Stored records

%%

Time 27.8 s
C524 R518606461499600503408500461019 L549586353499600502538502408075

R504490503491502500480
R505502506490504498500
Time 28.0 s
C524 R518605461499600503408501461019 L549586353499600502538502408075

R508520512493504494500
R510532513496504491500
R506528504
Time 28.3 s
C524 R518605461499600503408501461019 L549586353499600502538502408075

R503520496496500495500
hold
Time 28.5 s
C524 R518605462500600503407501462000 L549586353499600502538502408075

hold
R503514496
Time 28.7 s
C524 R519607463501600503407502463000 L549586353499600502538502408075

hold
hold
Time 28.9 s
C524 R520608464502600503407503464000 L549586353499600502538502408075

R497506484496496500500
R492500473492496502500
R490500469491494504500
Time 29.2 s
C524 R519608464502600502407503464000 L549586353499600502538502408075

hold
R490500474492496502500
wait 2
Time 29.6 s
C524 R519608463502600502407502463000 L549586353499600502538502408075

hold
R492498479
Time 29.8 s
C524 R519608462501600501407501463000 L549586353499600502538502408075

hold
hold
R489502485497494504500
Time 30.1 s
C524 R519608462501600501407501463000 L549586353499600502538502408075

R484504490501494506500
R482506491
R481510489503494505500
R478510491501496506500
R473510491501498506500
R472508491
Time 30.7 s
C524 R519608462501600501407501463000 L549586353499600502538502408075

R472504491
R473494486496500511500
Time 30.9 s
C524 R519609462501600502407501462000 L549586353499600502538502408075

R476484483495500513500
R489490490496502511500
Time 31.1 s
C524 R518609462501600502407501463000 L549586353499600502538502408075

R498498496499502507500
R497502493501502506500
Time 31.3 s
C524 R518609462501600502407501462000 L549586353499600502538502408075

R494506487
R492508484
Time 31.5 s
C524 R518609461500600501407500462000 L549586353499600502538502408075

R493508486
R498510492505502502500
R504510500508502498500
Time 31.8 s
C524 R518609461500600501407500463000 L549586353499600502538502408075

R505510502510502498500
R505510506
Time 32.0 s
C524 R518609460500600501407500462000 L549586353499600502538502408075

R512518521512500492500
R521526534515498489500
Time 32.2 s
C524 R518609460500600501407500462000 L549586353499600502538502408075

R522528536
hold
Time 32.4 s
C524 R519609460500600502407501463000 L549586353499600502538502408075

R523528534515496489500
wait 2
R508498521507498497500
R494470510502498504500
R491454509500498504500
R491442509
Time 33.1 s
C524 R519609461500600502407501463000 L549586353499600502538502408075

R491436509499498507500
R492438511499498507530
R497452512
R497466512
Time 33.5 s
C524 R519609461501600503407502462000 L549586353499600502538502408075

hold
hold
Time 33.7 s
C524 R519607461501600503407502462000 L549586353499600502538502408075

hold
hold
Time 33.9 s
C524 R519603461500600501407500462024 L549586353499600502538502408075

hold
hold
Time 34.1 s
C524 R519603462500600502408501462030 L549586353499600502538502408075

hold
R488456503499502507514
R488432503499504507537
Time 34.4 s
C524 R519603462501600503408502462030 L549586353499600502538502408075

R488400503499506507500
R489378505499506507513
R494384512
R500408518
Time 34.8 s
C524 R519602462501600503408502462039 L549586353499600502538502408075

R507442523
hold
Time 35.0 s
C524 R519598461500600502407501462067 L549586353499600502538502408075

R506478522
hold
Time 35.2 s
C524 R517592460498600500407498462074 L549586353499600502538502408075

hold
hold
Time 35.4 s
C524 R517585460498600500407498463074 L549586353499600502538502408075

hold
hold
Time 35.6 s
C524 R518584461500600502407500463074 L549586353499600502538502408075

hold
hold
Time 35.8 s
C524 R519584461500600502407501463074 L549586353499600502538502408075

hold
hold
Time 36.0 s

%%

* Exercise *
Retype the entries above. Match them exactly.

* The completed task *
Time 27.8 s
C524 R518606461499600503408500461019 L549586353499600502538502408075

R504490503491502500480
R505502506490504498500
Time 28.0 s
C524 R518605461499600503408501461019 L549586353499600502538502408075

R508520512493504494500
R510532513496504491500
R506528504
Time 28.3 s
C524 R518605461499600503408501461019 L549586353499600502538502408075

R503520496496500495500
hold
Time 28.5 s
C524 R518605462500600503407501462000 L549586353499600502538502408075

hold
R503514496
Time 28.7 s
C524 R519607463501600503407502463000 L549586353499600502538502408075

hold
hold
Time 28.9 s
C524 R520608464502600503407503464000 L549586353499600502538502408075

R497506484496496500500
R492500473492496502500
R490500469491494504500
Time 29.2 s
C524 R519608464502600502407503464000 L549586353499600502538502408075

hold
R490500474492496502500
wait 2
Time 29.6 s
C524 R519608463502600502407502463000 L549586353499600502538502408075

hold
R492498479
Time 29.8 s
C524 R519608462501600501407501463000 L549586353499600502538502408075

hold
hold
R489502485497494504500
Time 30.1 s
C524 R519608462501600501407501463000 L549586353499600502538502408075

R484504490501494506500
R482506491
R481510489503494505500
R478510491501496506500
R473510491501498506500
R472508491
Time 30.7 s
C524 R519608462501600501407501463000 L549586353499600502538502408075

R472504491
R473494486496500511500
Time 30.9 s
C524 R519609462501600502407501462000 L549586353499600502538502408075

R476484483495500513500
R489490490496502511500
Time 31.1 s
C524 R518609462501600502407501463000 L549586353499600502538502408075

R498498496499502507500
R497502493501502506500
Time 31.3 s
C524 R518609462501600502407501462000 L549586353499600502538502408075

R494506487
R492508484
Time 31.5 s
C524 R518609461500600501407500462000 L549586353499600502538502408075

R493508486
R498510492505502502500
R504510500508502498500
Time 31.8 s
C524 R518609461500600501407500463000 L549586353499600502538502408075

R505510502510502498500
R505510506
Time 32.0 s
C524 R518609460500600501407500462000 L549586353499600502538502408075

R512518521512500492500
R521526534515498489500
Time 32.2 s
C524 R518609460500600501407500462000 L549586353499600502538502408075

R522528536
hold
Time 32.4 s
C524 R519609460500600502407501463000 L549586353499600502538502408075

R523528534515496489500
wait 2
R508498521507498497500
R494470510502498504500
R491454509500498504500
R491442509
Time 33.1 s
C524 R519609461500600502407501463000 L549586353499600502538502408075

R491436509499498507500
R492438511499498507530
R497452512
R497466512
Time 33.5 s
C524 R519609461501600503407502462000 L549586353499600502538502408075

hold
hold
Time 33.7 s
C524 R519607461501600503407502462000 L549586353499600502538502408075

hold
hold
Time 33.9 s
C524 R519603461500600501407500462024 L549586353499600502538502408075

hold
hold
Time 34.1 s
C524 R519603462500600502408501462030 L549586353499600502538502408075

hold
R488456503499502507514
R488432503499504507537
Time 34.4 s
C524 R519603462501600503408502462030 L549586353499600502538502408075

R488400503499506507500
R489378505499506507513
R494384512
R500408518
Time 34.8 s
C524 R519602462501600503408502462039 L549586353499600502538502408075

R507442523
hold
Time 35.0 s
C524 R519598461500600502407501462067 L549586353499600502538502408075

R506478522
hold
Time 35.2 s
C524 R517592460498600500407498462074 L549586353499600502538502408075

hold
hold
Time 35.4 s
C524 R517585460498600500407498463074 L549586353499600502538502408075

hold
hold
Time 35.6 s
C524 R518584461500600502407500463074 L549586353499600502538502408075

hold
hold
Time 35.8 s
C524 R519584461500600502407501463074 L549586353499600502538502408075

hold
hold
Time 36.0 s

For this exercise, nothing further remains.